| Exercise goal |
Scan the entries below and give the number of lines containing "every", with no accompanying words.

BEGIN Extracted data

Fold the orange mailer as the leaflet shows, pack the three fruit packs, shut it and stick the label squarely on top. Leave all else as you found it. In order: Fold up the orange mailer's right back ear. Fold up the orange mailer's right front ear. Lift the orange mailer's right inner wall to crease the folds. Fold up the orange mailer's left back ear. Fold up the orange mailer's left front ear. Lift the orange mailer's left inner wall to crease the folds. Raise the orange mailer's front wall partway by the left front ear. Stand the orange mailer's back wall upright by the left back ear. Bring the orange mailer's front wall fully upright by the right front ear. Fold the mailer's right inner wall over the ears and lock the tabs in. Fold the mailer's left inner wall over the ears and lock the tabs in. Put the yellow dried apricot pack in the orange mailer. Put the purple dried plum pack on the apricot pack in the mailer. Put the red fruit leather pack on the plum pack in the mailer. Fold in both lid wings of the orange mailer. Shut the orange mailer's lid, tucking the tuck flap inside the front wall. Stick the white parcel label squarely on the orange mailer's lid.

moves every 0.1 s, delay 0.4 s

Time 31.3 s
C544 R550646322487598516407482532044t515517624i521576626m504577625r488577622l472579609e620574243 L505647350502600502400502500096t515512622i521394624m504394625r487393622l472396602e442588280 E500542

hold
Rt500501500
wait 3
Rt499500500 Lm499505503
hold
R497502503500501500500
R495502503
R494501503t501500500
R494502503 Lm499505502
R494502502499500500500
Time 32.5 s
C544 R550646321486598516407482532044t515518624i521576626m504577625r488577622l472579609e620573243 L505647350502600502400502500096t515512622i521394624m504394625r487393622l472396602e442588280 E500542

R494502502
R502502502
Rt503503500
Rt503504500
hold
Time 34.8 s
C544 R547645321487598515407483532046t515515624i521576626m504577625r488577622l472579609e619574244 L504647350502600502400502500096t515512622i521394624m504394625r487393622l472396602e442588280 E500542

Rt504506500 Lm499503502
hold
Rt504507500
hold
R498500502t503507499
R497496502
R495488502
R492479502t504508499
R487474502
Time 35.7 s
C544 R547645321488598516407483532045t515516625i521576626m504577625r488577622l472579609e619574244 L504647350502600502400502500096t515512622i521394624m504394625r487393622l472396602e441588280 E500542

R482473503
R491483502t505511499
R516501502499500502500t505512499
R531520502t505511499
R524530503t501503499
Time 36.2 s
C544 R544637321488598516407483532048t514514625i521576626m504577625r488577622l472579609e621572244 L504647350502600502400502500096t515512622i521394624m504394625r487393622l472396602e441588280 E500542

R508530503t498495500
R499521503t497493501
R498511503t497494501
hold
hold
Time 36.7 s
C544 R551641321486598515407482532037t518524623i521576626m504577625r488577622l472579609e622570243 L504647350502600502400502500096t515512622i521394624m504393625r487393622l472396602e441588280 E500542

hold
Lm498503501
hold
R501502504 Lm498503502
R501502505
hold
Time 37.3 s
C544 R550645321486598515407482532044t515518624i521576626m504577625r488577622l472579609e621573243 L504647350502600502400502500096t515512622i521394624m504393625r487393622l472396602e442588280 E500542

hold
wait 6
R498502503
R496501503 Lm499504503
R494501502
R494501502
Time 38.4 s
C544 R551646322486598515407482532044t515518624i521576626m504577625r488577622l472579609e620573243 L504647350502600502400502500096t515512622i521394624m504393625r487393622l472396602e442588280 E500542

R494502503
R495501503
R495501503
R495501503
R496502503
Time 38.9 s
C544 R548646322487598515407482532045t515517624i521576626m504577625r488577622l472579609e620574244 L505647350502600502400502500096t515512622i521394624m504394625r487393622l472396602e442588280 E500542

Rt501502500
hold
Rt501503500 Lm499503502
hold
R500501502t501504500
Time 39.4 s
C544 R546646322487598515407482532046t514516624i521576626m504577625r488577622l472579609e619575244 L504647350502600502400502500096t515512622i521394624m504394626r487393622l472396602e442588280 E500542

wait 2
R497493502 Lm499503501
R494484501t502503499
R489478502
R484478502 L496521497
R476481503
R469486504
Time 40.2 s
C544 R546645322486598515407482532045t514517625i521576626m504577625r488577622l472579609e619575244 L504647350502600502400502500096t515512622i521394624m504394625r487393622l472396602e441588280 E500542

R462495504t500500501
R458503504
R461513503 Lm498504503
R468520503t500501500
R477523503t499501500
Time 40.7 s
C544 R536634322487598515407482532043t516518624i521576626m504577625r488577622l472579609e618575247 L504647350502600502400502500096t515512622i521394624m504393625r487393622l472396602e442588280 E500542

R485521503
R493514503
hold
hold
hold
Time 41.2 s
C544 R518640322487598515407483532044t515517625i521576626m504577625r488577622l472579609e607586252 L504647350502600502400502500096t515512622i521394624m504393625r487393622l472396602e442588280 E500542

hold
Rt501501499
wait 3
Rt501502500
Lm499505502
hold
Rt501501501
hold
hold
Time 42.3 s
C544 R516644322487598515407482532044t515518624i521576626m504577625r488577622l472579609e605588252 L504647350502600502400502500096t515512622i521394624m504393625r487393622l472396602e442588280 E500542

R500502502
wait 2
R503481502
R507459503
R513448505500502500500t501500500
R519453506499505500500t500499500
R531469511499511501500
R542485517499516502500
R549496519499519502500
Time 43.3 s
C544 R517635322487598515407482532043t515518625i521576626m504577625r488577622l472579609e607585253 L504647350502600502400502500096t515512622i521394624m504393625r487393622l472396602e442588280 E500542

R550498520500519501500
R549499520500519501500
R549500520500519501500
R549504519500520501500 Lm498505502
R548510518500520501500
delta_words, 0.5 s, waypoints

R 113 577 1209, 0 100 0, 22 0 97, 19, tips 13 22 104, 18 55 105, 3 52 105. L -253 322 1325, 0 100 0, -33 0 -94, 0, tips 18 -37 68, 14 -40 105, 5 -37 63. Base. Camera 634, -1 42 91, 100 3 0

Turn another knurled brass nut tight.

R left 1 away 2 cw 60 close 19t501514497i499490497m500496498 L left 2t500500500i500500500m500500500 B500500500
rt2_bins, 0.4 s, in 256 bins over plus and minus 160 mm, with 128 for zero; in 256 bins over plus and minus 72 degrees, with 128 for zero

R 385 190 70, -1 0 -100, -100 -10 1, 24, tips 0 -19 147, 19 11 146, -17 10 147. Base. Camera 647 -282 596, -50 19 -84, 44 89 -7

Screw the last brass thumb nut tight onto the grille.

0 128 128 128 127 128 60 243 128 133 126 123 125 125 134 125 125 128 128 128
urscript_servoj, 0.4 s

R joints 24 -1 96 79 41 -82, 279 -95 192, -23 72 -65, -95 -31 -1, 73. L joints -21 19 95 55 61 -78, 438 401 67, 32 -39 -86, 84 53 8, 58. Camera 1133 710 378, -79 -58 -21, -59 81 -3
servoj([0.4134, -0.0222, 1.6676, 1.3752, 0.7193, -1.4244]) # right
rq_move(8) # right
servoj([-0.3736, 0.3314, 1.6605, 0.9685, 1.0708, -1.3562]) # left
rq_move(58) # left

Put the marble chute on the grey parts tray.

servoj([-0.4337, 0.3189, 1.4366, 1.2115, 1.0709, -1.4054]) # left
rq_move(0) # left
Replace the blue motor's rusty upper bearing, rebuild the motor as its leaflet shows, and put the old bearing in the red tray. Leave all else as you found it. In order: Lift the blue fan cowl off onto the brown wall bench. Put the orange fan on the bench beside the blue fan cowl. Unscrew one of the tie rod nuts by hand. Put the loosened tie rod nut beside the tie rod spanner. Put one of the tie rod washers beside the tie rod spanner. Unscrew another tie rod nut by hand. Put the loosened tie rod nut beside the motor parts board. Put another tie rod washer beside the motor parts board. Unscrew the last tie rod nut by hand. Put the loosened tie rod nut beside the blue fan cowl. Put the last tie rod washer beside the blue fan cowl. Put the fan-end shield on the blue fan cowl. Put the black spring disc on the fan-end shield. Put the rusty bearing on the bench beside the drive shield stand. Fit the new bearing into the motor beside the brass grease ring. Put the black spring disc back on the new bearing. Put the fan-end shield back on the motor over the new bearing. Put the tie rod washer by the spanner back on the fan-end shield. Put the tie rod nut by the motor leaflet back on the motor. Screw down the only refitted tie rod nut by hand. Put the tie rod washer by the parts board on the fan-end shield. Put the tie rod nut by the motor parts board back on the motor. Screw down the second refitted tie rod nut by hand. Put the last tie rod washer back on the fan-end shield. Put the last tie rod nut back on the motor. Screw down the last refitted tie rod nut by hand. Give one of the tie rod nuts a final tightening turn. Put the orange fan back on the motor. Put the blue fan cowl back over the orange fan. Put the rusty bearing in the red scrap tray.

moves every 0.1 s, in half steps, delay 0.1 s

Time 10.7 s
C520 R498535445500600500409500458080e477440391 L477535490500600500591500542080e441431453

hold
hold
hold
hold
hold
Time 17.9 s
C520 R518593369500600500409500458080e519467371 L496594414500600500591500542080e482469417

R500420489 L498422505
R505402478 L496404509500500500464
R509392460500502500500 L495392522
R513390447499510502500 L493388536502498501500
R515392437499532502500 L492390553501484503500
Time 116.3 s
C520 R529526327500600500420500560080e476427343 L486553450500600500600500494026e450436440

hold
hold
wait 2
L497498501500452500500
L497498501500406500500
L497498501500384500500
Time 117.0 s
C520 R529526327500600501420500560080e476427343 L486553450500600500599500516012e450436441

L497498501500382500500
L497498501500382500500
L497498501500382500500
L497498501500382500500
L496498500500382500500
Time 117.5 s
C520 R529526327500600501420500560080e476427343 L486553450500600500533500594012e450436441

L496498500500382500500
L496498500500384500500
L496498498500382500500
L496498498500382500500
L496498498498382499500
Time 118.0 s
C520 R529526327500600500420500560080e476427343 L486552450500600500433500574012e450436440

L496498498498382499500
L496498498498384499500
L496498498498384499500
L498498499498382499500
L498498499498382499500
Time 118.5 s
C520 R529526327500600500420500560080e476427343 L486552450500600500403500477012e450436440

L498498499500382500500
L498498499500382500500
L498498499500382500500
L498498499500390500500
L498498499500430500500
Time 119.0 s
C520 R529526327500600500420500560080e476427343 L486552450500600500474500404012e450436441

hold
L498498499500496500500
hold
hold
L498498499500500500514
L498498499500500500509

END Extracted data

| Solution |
2